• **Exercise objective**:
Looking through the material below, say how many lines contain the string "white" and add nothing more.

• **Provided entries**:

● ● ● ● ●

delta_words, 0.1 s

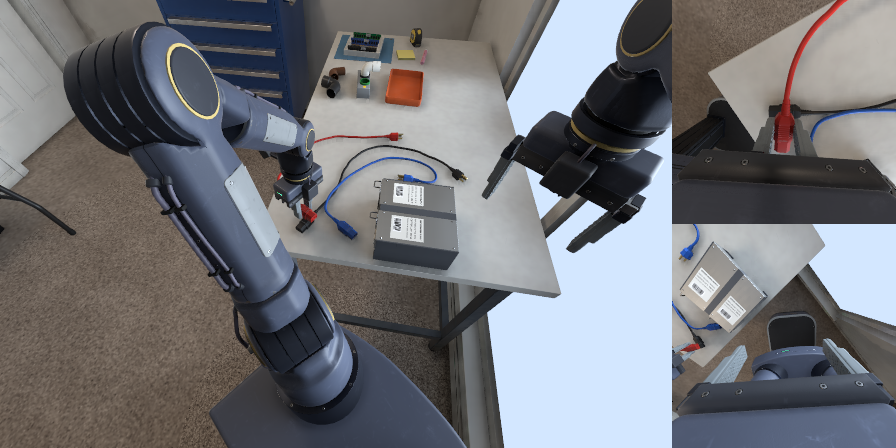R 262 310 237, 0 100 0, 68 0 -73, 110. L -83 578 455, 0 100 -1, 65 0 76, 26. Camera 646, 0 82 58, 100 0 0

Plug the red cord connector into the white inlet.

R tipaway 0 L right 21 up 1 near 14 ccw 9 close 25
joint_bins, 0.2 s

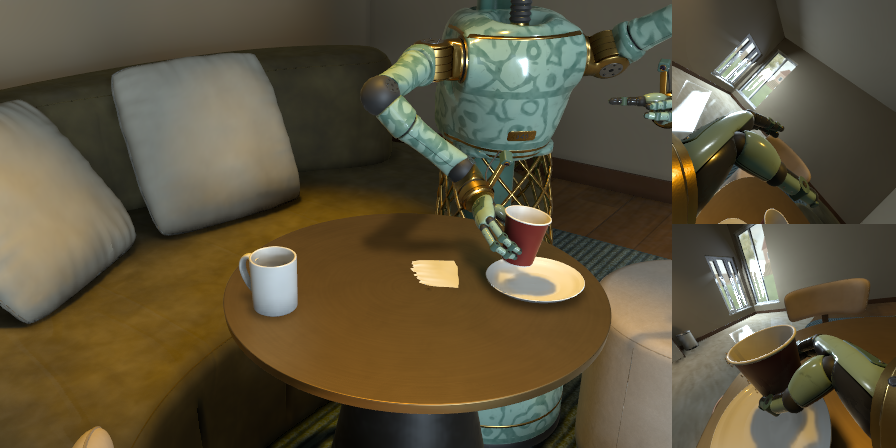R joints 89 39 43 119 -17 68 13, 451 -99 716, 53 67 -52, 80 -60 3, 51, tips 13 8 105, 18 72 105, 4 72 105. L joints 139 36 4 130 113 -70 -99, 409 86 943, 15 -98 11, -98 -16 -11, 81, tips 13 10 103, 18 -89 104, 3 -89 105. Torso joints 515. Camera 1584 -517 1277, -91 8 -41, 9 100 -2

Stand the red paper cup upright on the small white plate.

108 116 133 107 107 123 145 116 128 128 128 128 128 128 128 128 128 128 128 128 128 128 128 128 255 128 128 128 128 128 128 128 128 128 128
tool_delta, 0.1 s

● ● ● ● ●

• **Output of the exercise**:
2